Pada tensipertama dilengan tangan bagian kanan, tekanan darah terbilang tinggi. Dari hasil tensi, tekanan darah 187 per 115, oleh petugas tensi dianjurkan istirahat dulu 5 menit, agar tekanan darah menurun.
Pasca rehat 5 menit kembali dilakukan tensi kedua masih lengan bagian kanan, tekanan darah masih tergolong tinggi yakni, 186.
Petugas kesehatan Polda Sulsel kembali menyarankan untuk ganti lengan kiri. Setelah dicoba, tensi darah ke ketiga ternyata tekanannya turun menjadi 168 per 117 dan itu belum meloloskan saya untuk melanjutkan ke pemeriksaan lanjutan.
Bagian kesehatan Polda Sulsel lagi-lagi menyarankan untuk istirahat sejenak, sebelum melakukan tensi darah lanjutan. Usai percobaan tensi ke empat, alhamdulillah, tekanan darah mendadak turun drastis 171 per 107. Dalam hati bertanya-tanya, alatnya yang error atau saya yang kurang istirahat kok perubahannya begitu drastis, padahal alat tensi darahnya sudah digital. Pastinya akurasi pengukuran tekanan lebih canggih ketimbang konvensional.
Ah, sudahlah yang penting lolos dari tensi tekanan darah, proses berikutnya menuju meja dokter sekaligus "diinterogasi" beberapa pertanyaan dari dokter, sebelum vaksin diberikan.
Dokter juga menyarankan saya untuk sering-sering tensi tekanan darah ke Puskesmas maupun Rumah Sakit dan minum obat tekanan darah, dengan fasilitas BPJS, mendengar itu saya hanya menjawab singkat, "baik dok,".
Setelah itu saya ditanya mengenai kondisi kesehatan mulai dari maag, jantung, alergi obat, riwayat penyakit Covid-19, minum obat apa, tanya dokter. "Saat ini masih minum obat anti epilepsi dan kejangnya terkontrol dok," saya menjawab pertanyaan dokter.
Ketika saya menjawab tentang obat epilepsi, tenaga kesehatan yang memeriksa saya menanyakan kondisi saya saat ini, "sudah makan pak," saya menjawab sudah dok.
Usai itu saya dinyatakan bisa melanjutkan proses vaksinasi. Langkah selanjutnya menuju meja bagian registrasi pendataan sebelum divaksin.

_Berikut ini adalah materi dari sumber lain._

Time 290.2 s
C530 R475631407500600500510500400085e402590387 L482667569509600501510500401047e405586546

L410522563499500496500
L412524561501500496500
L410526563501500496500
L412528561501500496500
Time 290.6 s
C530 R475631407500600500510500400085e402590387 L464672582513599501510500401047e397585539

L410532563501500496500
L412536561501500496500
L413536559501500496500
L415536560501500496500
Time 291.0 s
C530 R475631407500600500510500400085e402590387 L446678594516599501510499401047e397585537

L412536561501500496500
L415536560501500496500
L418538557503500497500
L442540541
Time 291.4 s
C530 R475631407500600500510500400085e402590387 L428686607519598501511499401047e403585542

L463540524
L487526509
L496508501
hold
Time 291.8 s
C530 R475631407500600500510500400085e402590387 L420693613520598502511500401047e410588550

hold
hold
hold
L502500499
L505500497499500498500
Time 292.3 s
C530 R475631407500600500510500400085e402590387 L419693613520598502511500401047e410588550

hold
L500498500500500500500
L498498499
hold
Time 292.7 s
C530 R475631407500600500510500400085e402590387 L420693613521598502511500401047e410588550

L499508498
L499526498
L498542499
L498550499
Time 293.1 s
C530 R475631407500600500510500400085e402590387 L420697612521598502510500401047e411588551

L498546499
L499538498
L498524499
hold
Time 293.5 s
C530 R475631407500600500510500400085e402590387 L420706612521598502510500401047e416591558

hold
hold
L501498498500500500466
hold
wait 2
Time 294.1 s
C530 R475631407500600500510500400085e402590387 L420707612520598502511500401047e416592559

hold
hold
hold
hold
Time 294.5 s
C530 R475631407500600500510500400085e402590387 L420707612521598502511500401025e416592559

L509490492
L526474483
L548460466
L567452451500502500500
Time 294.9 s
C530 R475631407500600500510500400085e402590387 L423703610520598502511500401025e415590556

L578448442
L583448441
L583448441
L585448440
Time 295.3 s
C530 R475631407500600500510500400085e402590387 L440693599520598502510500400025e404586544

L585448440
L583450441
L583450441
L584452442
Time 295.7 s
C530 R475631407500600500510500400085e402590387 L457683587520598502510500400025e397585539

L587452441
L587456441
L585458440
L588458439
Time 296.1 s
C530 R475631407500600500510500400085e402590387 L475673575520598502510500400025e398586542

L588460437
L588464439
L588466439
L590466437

Tidak lama menunggu antrian, giliran nama saya dipanggil, melalui proses yang cukup membuat deg-degan, begitu masuk meja terakhir untuk "eksekusi" saya langsung disuntikkan vaksin covid-19 jenis Sinovac, rasanya plong bisa mendapat vaksin. Ternyata vaksin mirip imunisasi waktu bayi hanya namanya yang berbeda. Sakitnya persis kayak digigit semut merah.